I want to add an alert on Google Cloud Monitoring such that, for a given topic and a subscription, I want to know if a topic is being published then subscriptions are not being acknowledged at the same or similar rate for a given time frame.

How do we achieve that using Alerts in Google Cloud Monitoring or StackDriver?


I have tried an approach where I have 2 conditions to satisfy:

  1. If publish operations > 0.016/sec for 2 minutes (meaning atleast one publish per minute)
  2. If subscribe acknowledgments < 0.001/sec for 2 minutes (If no subscribe acknowledgements happening in 2 minutes)

Then, alert.

Whats happening here is, during low load, if there are no publishes happening say for a span of 3 minutes and a publish happens, both conditions 1 and 2 are set to be true and devs are alerted about this as failure.

So, what is the right way of designing such alerts?

If my approach is close to what I want, the next questions that come to my mind are,

  1. Is there a way to say count your two minutes from the instance where the publish happens to see if acknowledgement condition is satisfying or not.
  2. Or, is there a way to make the alert to wait for 2-3 minutes to see if the incident resolves, and then send an alert to devs.
  3. Or, is there a way we can count the occurances of these conditions satisfying and then alert only if the occurances are more than 5 or 10 in a span of 15 minutes or something like that.

Sorry for the long post. But, any kind of help is appreciated.

Kir Titievsky

unread,
Oct 5, 2016, 10:15:42 AM10/5/16
to Yash Narvaneni, Google Cloud Pub/Sub Discussions
Hi, Yash,

Thanks for the question! Do you think alerting on the subscription "Unacknowledged Messages" metric?  If this number is large or growing really fast, you are publishing faster than you are ack'ing. 

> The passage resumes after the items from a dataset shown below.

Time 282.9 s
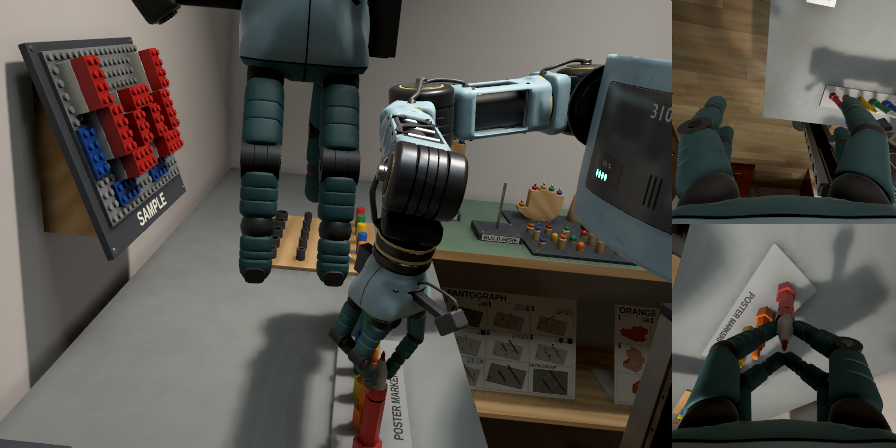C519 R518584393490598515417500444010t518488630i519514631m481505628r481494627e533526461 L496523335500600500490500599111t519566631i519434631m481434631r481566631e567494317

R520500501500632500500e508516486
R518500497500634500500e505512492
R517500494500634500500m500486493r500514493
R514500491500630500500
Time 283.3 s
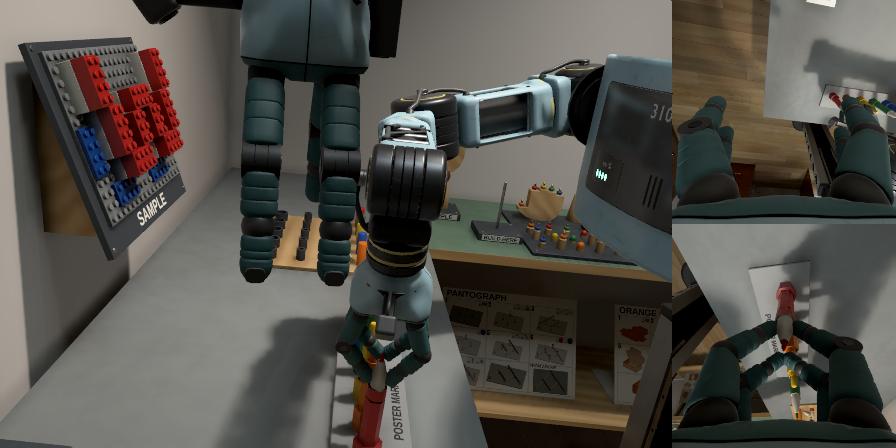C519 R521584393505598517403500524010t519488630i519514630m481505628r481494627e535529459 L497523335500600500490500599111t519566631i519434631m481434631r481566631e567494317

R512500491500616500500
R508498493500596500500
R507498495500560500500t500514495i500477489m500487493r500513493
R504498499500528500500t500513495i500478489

Kir Titievsky | Product Manager | Google Cloud Pub/Sub

--
You received this message because you are subscribed to the Google Groups "Google Cloud Pub/Sub Discussions" group.
To unsubscribe from this group and stop receiving emails from it, send an email to cloud-pubsub-discuss+unsub...@googlegroups.com.
To view this discussion on the web visit https://groups.google.com/d/msgid/cloud-pubsub-discuss/0d33041e-508e-49ba-ab00-f5afa98e0126%40googlegroups.com.
For more options, visit https://groups.google.com/d/optout.



--
Kir Titievsky | Product Manager | Google Cloud Pub/Sub 

Yash Narvaneni

unread,
Oct 7, 2016, 1:54:27 PM10/7/16
to Kir Titievsky, Google Cloud Pub/Sub Discussions
Hi Kir,
I created an alert for a specific subscription with a condition that, if the unacknowledged messages increase at a rate of 20% over 15mins, then alert me. How does this work? I am assuming, that the alert calculates rate of increase of unacknowledged messages every 15mins to see if there is any increase. if yes, it alerts. Am I correct? If not, let me know how it works. Most alerts I am getting are false-alarms. Like the one below..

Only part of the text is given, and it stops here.